As regular readers of this space know (Click HERE), the problem of what to do with the nation’s horses is a complex one. Complex — but not impossible. There are some practical people who think they may have long-term solutions. There are some reasonable proposals on the table. But it is going to take many acts of political and bureaucratic courage over a long period to steer the horses out of harm’s way, to reduce their financial imprint upon taxpayers, and to achieve the sort of ecological balance most Americans would agree makes sense in the circumstances.

Does Guilfoyle have what it takes? More broadly, can an Interior Department led by an unrepentant rancher, Ken Salazar, ever be an honest broker here? Not bloody likely. Having implemented a policy that has driven tens of thousands of horses from their native ranges to grim holding pens, having enabled “welfare ranching” by creating “welfare horses” by shifting the cost of the wild horses from land owners to the general public, Guilfoyle last week said, “Where are we going to put these animals? We only have so much money.”

THE ANNUAL MEETING

The Wild Horse and Burro Advisory Board met last week in Reno, Nevada.

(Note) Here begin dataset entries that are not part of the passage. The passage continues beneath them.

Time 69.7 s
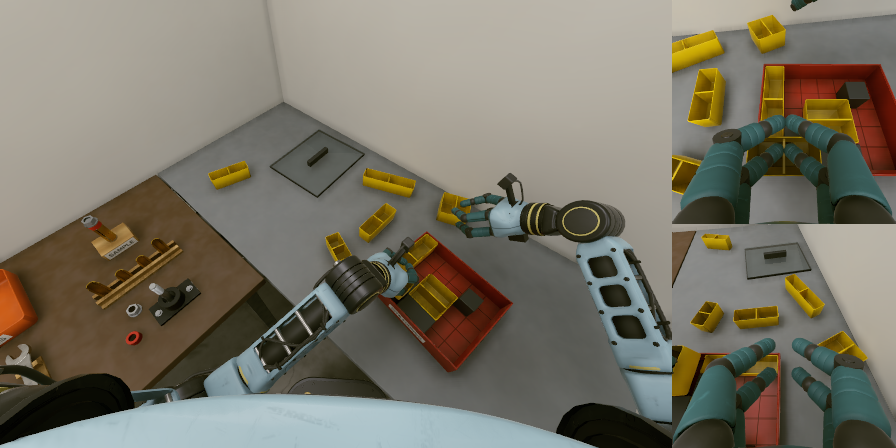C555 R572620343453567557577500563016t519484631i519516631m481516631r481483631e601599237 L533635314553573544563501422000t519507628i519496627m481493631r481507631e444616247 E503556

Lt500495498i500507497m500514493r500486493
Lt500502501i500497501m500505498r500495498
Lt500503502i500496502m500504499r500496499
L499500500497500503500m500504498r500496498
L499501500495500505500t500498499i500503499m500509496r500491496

Designed by the Wild Horse Act of 1971 to be the people’s voice on horse management, the Board has devolved insteadover the years into a partisan group where the warring factions incessantly argue with one another — and the Bureau of Land Management — over what should be done with and to the horses. Think of the rough and tumble bar scene in Star Wars — only with ranchers, farmers, horse advocates, and bureaucrats warily criticizing one another across a hotel conference room.

There were two headlines from last week’s meeting. First, the BLM announced that more wild horses than planned might have to be rounded up this summer — by helicopter stampede — due to what officials believe may constitute “emergency” drought conditions out West. By labeling the drought this way, federal officials may attempt to minimize the procedural requirements of the National Environmental Policy Act, which generally require the feds to justify their roundups, in advance, and to make their plans available for public comment.

The other big news was the renewed push by livestock advocates to resume the slaughter of wild horses. The argument goes something like this: Since the BLM now has “stockpiled” nearly 50,000 wild horses, and since the federal government is responsible for housing these horses at public expense, the prudent course is to get rid of the “excess” horses by selling them “without limitation” to the highest bidder. “Without limitation” is a deadly euphemism for slaughter. The sold horses would quickly end up at rendering plants.

Here’s how one horse advocate, Deniz Bolbol, of the American Wild Horse Preservation Campaign, sees the essence of last week’s meeting:

As part of its strategy for reform, the BLM had promised Congress that it would reduce wild horse removals from 10,000 to 7,600 for Fiscal Years 2012 – 2014. For 2012, the agency already anticipates exceeding the removal number promised to Congress, with 8,909 wild horses targeted for removal from the range, inclusive of 1,035 horses to be removed from Forest Service lands. Now the BLM is indicating that it will use drought as an excuse to round up even more horses from the range. Alternatives to these removals, such as temporarily hauling in water for wild horses and wildlife; restoring and protecting spring heads; significantly reducing livestock grazing over the long term; and addressing major consumptive users of water on public lands, such as mining operations; do not appear to be under consideration.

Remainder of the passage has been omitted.